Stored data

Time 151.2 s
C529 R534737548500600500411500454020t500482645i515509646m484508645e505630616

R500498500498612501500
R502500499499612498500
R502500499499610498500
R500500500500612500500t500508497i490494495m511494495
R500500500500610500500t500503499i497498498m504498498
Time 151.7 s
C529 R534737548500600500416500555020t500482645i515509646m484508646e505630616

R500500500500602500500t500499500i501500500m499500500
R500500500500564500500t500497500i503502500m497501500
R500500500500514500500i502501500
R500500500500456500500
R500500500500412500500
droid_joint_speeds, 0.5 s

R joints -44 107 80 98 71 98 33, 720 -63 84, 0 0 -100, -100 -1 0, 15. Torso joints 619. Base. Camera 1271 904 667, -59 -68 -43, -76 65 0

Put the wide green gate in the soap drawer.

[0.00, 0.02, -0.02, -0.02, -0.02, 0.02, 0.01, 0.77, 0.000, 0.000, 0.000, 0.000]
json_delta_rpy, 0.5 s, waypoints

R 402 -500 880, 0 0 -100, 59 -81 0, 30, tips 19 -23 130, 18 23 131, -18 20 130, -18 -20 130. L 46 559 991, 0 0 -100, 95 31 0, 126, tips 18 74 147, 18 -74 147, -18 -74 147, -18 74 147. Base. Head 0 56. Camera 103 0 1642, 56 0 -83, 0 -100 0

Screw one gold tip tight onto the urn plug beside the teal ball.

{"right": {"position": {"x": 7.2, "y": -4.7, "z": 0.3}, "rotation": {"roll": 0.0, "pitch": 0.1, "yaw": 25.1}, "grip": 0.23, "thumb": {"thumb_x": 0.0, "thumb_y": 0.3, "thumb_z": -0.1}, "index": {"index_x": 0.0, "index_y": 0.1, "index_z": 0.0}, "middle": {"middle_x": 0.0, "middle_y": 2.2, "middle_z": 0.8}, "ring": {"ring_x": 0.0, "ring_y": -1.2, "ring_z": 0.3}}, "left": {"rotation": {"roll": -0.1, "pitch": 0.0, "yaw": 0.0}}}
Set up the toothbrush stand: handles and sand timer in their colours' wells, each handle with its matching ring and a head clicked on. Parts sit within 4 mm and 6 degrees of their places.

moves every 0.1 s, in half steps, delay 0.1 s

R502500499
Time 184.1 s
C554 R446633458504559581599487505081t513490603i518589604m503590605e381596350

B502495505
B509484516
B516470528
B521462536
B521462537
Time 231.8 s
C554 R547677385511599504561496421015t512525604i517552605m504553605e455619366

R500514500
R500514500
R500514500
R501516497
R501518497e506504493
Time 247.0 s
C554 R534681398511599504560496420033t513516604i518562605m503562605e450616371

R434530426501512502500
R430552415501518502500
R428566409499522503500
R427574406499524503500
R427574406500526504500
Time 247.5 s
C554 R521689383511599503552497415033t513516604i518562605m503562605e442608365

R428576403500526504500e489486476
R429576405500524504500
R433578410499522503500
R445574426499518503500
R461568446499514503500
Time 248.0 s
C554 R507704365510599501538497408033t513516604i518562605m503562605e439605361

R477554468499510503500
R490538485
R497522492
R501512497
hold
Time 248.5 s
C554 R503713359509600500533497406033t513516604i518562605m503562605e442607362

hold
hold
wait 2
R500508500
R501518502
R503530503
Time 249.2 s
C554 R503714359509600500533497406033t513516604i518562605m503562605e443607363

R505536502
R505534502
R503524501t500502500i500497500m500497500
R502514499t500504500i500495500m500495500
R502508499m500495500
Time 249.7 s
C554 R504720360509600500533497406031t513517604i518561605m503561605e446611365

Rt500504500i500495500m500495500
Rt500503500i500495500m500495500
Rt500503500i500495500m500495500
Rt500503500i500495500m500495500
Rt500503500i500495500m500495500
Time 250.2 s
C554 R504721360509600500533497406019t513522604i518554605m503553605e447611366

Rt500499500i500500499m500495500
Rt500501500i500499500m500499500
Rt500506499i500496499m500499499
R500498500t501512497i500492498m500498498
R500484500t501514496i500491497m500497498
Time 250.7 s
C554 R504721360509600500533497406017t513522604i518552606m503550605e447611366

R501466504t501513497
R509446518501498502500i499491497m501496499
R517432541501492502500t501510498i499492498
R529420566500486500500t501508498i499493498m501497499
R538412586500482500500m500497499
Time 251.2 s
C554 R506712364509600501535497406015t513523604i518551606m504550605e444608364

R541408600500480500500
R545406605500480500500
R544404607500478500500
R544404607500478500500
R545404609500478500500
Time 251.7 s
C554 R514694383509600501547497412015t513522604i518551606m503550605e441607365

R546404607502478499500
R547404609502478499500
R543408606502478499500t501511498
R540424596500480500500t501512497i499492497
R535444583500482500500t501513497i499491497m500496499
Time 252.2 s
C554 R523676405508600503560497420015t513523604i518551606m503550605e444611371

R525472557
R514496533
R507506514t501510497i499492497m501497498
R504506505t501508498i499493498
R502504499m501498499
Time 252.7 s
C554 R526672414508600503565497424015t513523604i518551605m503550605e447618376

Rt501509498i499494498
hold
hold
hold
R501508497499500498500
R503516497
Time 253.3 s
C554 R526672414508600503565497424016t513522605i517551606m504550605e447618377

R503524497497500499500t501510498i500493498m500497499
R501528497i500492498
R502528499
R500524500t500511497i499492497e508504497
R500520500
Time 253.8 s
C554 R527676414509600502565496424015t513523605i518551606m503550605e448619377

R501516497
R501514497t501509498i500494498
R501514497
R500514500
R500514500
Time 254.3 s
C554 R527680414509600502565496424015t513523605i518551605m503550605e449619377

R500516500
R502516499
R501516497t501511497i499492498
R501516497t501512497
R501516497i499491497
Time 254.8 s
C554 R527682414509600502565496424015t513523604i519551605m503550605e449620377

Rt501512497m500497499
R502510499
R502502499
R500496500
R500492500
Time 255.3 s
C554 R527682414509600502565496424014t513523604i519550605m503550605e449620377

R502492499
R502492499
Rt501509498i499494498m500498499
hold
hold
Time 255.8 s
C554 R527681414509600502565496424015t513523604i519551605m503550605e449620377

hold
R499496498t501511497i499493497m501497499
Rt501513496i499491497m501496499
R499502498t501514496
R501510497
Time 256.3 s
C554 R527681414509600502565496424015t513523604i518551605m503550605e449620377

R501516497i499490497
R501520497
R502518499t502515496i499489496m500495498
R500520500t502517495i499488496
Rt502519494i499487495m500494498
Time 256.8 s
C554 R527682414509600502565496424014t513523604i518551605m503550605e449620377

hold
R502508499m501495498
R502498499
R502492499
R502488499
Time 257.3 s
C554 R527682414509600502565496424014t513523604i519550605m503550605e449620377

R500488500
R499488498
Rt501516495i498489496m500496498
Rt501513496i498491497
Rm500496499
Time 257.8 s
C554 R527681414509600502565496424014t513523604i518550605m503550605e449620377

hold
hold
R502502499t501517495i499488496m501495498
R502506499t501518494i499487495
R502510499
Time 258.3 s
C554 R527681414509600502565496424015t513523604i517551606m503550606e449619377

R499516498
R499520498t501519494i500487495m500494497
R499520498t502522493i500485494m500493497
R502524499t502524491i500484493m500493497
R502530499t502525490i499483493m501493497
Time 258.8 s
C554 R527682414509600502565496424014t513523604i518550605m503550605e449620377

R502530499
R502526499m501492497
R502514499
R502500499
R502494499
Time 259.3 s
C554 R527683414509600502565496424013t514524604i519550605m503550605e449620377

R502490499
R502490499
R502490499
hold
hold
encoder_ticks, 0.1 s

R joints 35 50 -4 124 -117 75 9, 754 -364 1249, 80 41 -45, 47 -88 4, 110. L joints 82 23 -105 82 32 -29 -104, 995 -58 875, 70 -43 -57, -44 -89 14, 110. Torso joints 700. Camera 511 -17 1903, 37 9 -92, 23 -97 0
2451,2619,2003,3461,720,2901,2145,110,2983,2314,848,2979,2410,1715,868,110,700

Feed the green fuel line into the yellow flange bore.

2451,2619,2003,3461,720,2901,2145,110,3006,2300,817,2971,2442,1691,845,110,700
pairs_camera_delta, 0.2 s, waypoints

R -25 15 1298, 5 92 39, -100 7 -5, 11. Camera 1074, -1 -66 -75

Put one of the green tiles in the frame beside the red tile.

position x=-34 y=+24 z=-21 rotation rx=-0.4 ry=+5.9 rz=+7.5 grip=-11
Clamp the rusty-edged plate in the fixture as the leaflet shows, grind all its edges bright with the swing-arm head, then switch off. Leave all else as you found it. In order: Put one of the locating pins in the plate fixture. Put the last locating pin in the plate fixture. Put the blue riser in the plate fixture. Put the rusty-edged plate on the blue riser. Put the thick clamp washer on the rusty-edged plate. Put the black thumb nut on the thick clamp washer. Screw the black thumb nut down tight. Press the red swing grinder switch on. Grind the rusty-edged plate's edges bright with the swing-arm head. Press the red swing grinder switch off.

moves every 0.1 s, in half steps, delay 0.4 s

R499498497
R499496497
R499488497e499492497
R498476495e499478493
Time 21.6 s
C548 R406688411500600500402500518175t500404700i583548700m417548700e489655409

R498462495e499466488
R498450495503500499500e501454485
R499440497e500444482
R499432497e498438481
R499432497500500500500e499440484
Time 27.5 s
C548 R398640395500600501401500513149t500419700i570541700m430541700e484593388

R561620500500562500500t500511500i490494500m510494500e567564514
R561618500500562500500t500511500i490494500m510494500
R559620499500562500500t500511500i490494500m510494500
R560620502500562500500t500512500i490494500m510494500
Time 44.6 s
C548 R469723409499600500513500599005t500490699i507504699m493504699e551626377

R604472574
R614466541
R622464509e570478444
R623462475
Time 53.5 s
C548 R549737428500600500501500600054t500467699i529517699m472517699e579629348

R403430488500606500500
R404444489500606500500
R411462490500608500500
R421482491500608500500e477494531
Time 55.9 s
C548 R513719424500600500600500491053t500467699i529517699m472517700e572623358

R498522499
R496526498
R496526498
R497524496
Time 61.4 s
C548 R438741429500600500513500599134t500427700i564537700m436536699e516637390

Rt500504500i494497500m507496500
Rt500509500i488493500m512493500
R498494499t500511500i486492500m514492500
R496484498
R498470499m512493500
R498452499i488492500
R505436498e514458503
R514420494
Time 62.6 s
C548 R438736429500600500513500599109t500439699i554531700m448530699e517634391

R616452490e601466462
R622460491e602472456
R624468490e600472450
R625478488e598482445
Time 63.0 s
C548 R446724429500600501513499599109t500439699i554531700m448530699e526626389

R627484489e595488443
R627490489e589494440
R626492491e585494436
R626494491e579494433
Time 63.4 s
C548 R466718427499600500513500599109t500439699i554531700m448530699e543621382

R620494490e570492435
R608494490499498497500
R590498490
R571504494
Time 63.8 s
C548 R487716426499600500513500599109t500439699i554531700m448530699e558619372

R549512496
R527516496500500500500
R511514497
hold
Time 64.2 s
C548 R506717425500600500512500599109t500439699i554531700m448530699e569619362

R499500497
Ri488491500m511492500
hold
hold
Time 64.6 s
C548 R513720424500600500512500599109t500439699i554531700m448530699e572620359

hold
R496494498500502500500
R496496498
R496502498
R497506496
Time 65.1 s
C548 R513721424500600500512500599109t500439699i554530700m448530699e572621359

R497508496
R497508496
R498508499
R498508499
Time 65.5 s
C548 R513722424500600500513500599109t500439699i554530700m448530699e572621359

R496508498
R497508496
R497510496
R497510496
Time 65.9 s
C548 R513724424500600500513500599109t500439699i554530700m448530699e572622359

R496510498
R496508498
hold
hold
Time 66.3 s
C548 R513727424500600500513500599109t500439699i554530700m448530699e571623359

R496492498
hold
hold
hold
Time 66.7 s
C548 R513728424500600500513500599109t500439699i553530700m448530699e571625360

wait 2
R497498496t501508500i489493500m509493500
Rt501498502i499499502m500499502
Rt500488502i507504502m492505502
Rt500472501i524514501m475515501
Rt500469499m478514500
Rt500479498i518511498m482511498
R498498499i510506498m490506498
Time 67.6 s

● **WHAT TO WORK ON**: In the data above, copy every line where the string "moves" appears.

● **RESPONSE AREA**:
moves every 0.1 s, in half steps, delay 0.1 s
moves every 0.1 s, in half steps, delay 0.4 s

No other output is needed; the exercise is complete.